Ed allora il programma parte con le distorsioni di "This Is LIttle Life Of Mine" che farebbe pensare ad una sorta di garage math rock tutto spigoli e sudore. A seguire il reef epico di "She Kissed Me", qualcosa che difficilmente si dimentica lungo tutto il corso di queste 11 tracce, rapisce con dissonanze audaci e perverse. Il registro delle ruvidezze viene accantonato con "Hold On" che si srotola lungo i sentieri adusti di un vecchio ovest perso nel tempo. Accendono emozioni indefinibili le note evocative della splendida "Oh Baby", ninna nanna che si dipana su un tappeto elettrico eterno.
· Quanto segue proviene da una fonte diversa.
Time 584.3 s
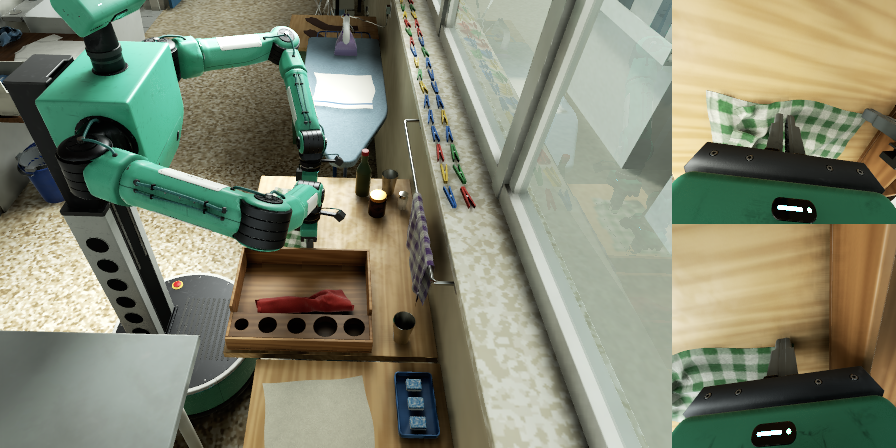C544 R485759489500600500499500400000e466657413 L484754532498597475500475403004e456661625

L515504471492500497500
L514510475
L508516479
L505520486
Tornano giochi di amplificatori distorti nella seguente "Never Goin Back", mentre altri territori sonori vengono perlustrati con lo strumentale "The Power And The Glory"che gronda jazz alieno e si contorce in preda a violente convulsioni e con "Lord Let It Rain On Me" ed il suo gospel spirituale.Una dedica ad un caro amico defunto (Richie Lee ex cantante degli Acetone) è sempre omaggio sensibile e complesso e la materia viene trattata in "The Ballad Of Richie Lee" con la cura e l'integrità spirituale che l'argomento richiede. Ancora rock'n'roll galoppante e adrenalinico in "Cheapster" prima di chiudere gli occhi e sognare sulle celestiali melodie orchestrali di "Rated X".
Un disco per gioire, saltare, piangere, pregare...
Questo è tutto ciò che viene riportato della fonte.